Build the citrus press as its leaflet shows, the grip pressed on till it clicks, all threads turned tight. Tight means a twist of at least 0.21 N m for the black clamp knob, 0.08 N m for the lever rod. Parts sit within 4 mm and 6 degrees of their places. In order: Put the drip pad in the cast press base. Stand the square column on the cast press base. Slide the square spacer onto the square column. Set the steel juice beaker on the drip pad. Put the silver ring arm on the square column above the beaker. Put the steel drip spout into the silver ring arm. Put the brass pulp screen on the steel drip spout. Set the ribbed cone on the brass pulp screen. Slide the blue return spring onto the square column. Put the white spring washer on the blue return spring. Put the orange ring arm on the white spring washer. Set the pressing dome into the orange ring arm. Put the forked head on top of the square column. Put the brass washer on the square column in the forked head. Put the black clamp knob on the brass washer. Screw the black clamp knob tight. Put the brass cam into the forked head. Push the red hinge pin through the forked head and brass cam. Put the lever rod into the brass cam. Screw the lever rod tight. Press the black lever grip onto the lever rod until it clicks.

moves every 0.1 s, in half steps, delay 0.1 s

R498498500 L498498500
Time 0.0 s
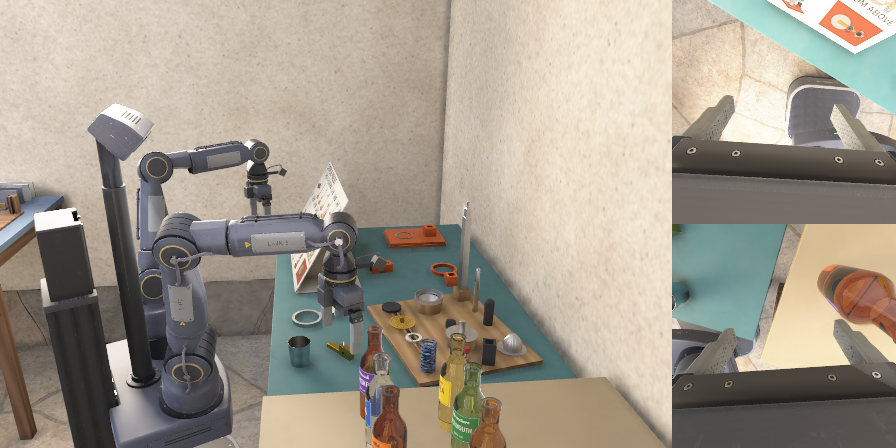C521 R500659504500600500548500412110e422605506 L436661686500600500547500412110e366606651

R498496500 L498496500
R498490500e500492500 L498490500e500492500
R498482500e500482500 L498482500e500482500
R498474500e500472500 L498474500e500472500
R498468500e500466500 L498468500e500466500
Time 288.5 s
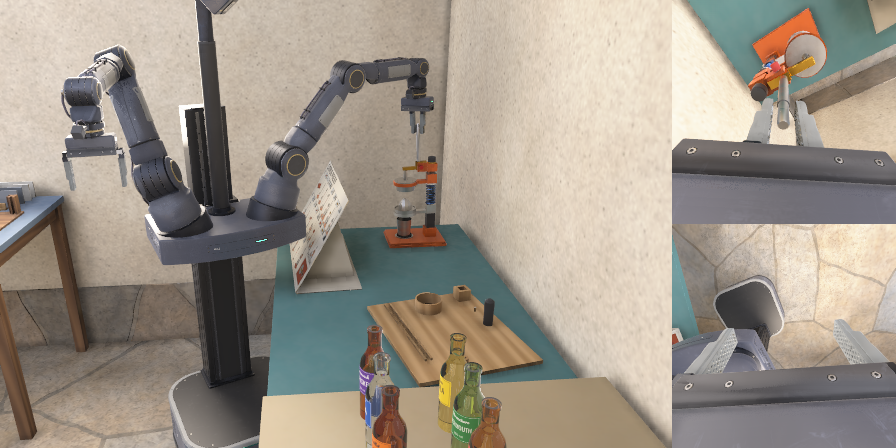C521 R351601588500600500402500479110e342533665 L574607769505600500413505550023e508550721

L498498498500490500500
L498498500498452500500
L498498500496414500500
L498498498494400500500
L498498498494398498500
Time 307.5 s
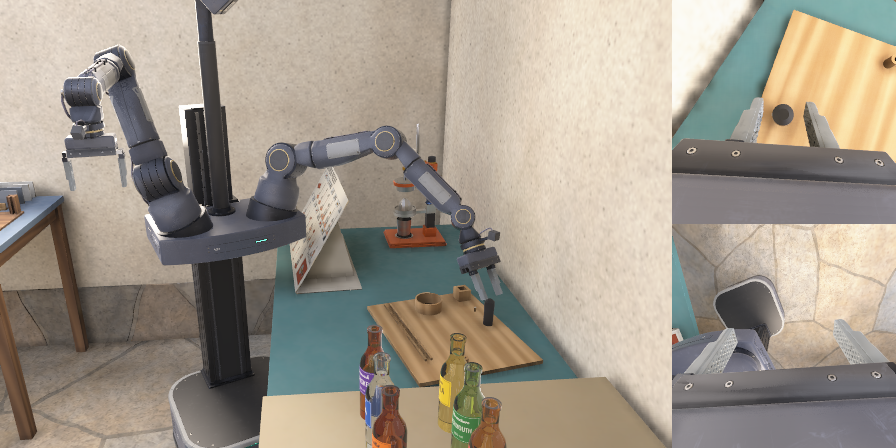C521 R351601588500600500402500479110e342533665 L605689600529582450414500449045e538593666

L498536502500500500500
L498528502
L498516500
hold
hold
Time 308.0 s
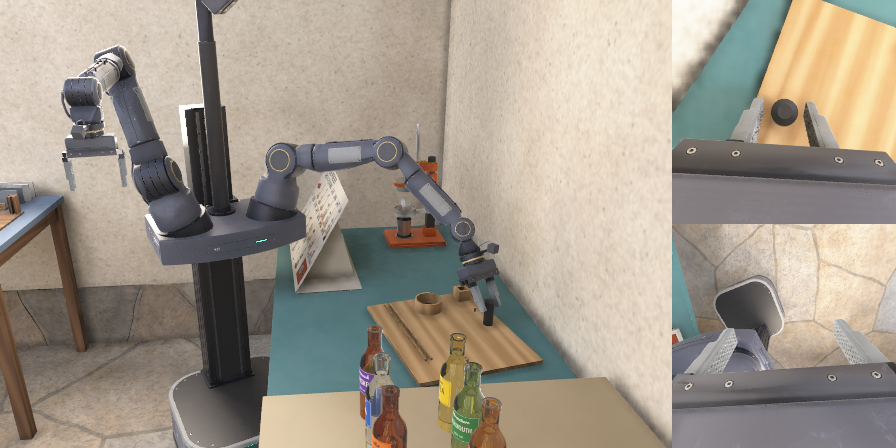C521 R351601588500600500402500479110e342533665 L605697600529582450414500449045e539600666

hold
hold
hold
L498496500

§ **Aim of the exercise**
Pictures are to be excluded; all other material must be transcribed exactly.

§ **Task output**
Build the citrus press as its leaflet shows, the grip pressed on till it clicks, all threads turned tight. Tight means a twist of at least 0.21 N m for the black clamp knob, 0.08 N m for the lever rod. Parts sit within 4 mm and 6 degrees of their places. In order: Put the drip pad in the cast press base. Stand the square column on the cast press base. Slide the square spacer onto the square column. Set the steel juice beaker on the drip pad. Put the silver ring arm on the square column above the beaker. Put the steel drip spout into the silver ring arm. Put the brass pulp screen on the steel drip spout. Set the ribbed cone on the brass pulp screen. Slide the blue return spring onto the square column. Put the white spring washer on the blue return spring. Put the orange ring arm on the white spring washer. Set the pressing dome into the orange ring arm. Put the forked head on top of the square column. Put the brass washer on the square column in the forked head. Put the black clamp knob on the brass washer. Screw the black clamp knob tight. Put the brass cam into the forked head. Push the red hinge pin through the forked head and brass cam. Put the lever rod into the brass cam. Screw the lever rod tight. Press the black lever grip onto the lever rod until it clicks.

moves every 0.1 s, in half steps, delay 0.1 s

R498498500 L498498500
Time 0.0 s
C521 R500659504500600500548500412110e422605506 L436661686500600500547500412110e366606651

R498496500 L498496500
R498490500e500492500 L498490500e500492500
R498482500e500482500 L498482500e500482500
R498474500e500472500 L498474500e500472500
R498468500e500466500 L498468500e500466500
Time 288.5 s
C521 R351601588500600500402500479110e342533665 L574607769505600500413505550023e508550721

L498498498500490500500
L498498500498452500500
L498498500496414500500
L498498498494400500500
L498498498494398498500
Time 307.5 s
C521 R351601588500600500402500479110e342533665 L605689600529582450414500449045e538593666

L498536502500500500500
L498528502
L498516500
hold
hold
Time 308.0 s
C521 R351601588500600500402500479110e342533665 L605697600529582450414500449045e539600666

hold
hold
hold
L498496500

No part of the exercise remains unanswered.